Solaris shops bunged cash to upgrade old duffers
Oracle spring cleans Sparc base
If you have an old Sparc-based system from Sun Microsystems or Fujitsu in production, Oracle wants to pay you some cash to trade in that old box for more modern Sparc Enterprise T or M gear.
Oracle slipped out the Trade In, Trade Up promotion a month ago, targeting its installed base of musty tech as well as that of sometime partner and sometime rival Fujitsu.
Under this promotion, if you have had a machine in production for the prior three months – no taking a machine that was gathering dust out of the closet and trading it in – Oracle will give you $4,000 per processor as a trade-in on those old Sparc and Sparc64 machines. This may not sound like a lot of dough, but it is as generous as IBM and Hewlett-Packard give (on the books at least, not including deep discounts they give in hotly contested bidding wars) with their trade-in deals and competitive replacements.
Under the Trade In, Trade Up, Oracle is in particular looking for customers who have lots of Sparc and Sparc64 iron to do server consolidations onto bigger iron. You can tell because the only machines you can acquire under this promotion are a Sparc SuperCluster T4-4, an Enterprise M8000, and an Enterprise M9000. That's the biggest Sparc iron that Oracle puts into the field today. The M8000 and M9000 are traditional SMP machines based on Fujitsu's Sparc64-VII+ processors and designed and built by Fujitsu and rebranded and resold by Oracle.
You can bet that Oracle's sales reps are particularly keen on pushing the Sparc SuperCluster T4-4 setups, which were announced in September. These machines put four quad-socket Sparc T4-4 servers, which use Sparc T4 processors, into a rack with x86-based Exadata flash-enhanced storage kit and ZFS storage arrays, plus some InfiniBand switches, and tunes it up with Solaris 11 so it can support application server and database workloads.
Depending on the options customers choose, the SuperCluster T4 has 97TB to 198TB of disk capacity; it has 8.66TB of flash memory and can handle 1.2 million IOPS of storage processing. It has 4TB of memory across its sixteen Sparc T4 processors, and is designed to replace monolithic machines like the M8000 and M9000 as well as competing products from IBM and HP in the Unix racket.
The trade-in lasts until May 31, and according to the fine print [PDF], Oracle is also allowing customers to buy "selected x-options" under the deal, which presumably means its Exadata database and Exalogic application clusters, which are based on Intel's Xeon processors. The Sparc and Sparc64 machines being replaced have to be in good working condition when customers buy the new Sparc T4 or Sparc64-VII+ iron.

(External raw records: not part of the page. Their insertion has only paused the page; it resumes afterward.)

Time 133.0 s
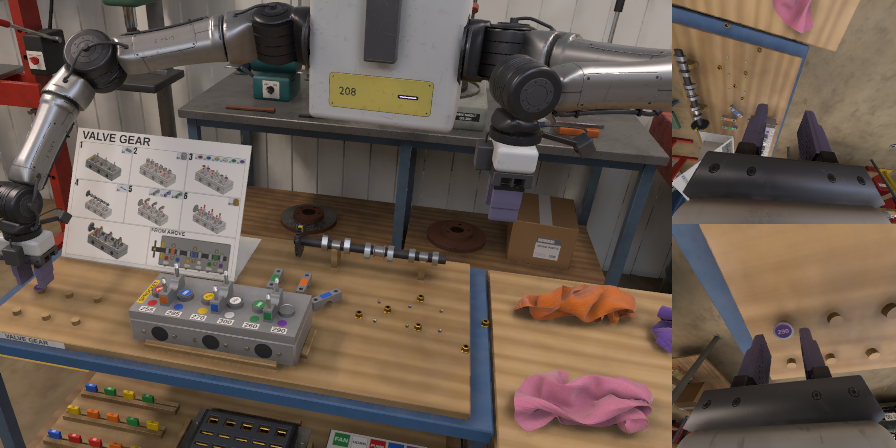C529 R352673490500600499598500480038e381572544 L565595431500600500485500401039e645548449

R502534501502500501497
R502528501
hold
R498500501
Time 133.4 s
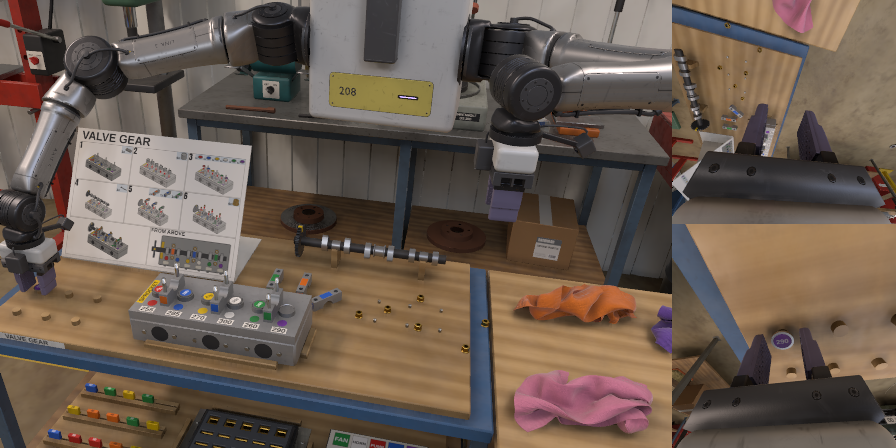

The web page describing the agreement says it "may not be combined with any other upgrade programs or promotions," but the fine print PDF document says that the trade in "may be combined with the customer's contractual discount." So go with that. Play dumb and argue for a deep discount first and don't bring up this trade in until the last minute after Oracle has made what it thought would be its best offer. Then have Larry sweeten it a little more. ®
COMMENTS
Re: A large Investment bank I talked to
Numbers I've seen suggest a T4-4 has more throughput than an M8000 in a much smaller footprint, lower power draw & much lower purchase cost. I suspect that is for a fully multithreaded workload using all the multithreading in the T4, but it's still a bit of a kicker for the high-end systems Oracle are punting.
Interesting part will be if the T5 supports Solaris 10 or not; there were mutterings that the T4 would be Solaris 11 only, I told our contacts that they'd hardly sell any tin if it didn't support Solaris 10 natively. Solaris 10 branded containers on Solaris 11 isn't viable for some applications due to vendor support.
Re: A large Investment bank I talked to
anon> Numbers I've seen suggest a T4-4 has more throughput than an M8000 in a much smaller footprint, lower power draw & much lower purchase cost.
The [2 socket/16 core] T4-4 in multithreaded mode, perform better than the [8 socket/16 core] V890's we have, in our real-world applications (with no tuning.) They are really amazing.
Can't wait to pop in T5 boards, if it are compatible with the various half-populated T4-4 chassis we have.
A large Investment bank I talked to
said that one T4 cpu, equals 6-8 SPARC cpus in terms of performance. This means one T4-4 server gives performance equal to 24-32 SPARC cpus. Good for consolidating smaller servers.
Later this year the T5 cpu will arrive, which is a die shrink of T4 cpu, but T5 has 16 cores and scales to 8 sockets. Thus, one T5 cpu would roughly equal 12-16 SPARC cpus. And one T5-8 server with eight T5 cpus, would correspond to 96-128 SPARC cpus. Even better for consolidating smaller servers.
And because Oracle will tune the Database, Solaris and the hardware, the T5-8 server will excel in database workload. Optimizing the whole stack is better than optimizing each individual part separately, and then collecting every piece. And Oracle owns the whole stack. Let us look at the coming TPC-H benchmarks. They will surely be interesting.